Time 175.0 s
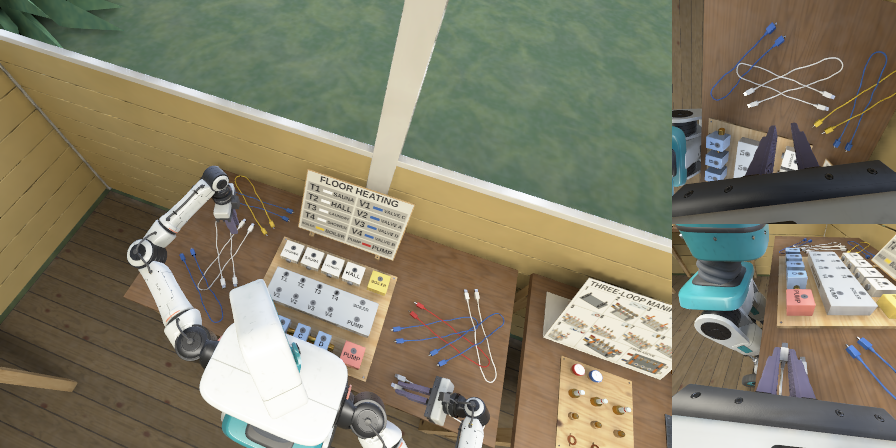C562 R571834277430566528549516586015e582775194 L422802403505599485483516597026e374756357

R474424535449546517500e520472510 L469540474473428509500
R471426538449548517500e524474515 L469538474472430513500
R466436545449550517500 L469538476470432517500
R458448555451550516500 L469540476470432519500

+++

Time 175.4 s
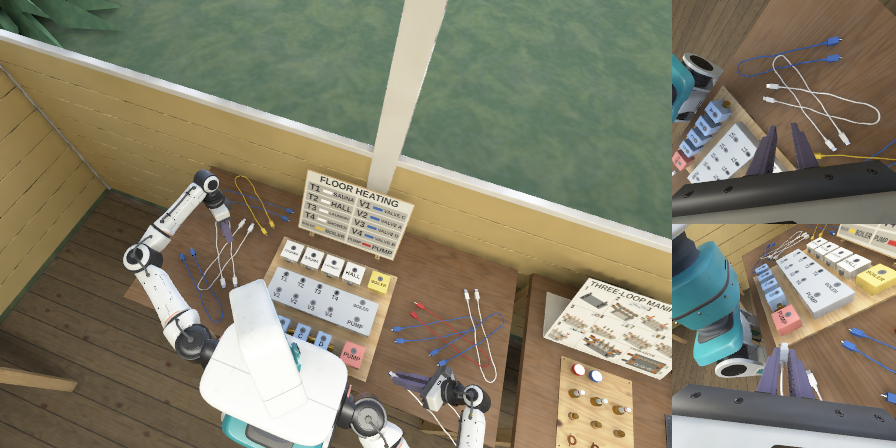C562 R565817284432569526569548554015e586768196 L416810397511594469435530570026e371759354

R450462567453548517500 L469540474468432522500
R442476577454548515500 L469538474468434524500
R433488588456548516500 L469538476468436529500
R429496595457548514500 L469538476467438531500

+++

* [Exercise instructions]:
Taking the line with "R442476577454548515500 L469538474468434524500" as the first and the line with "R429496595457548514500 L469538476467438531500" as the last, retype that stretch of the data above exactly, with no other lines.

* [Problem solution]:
R442476577454548515500 L469538474468434524500
R433488588456548516500 L469538476468436529500
R429496595457548514500 L469538476467438531500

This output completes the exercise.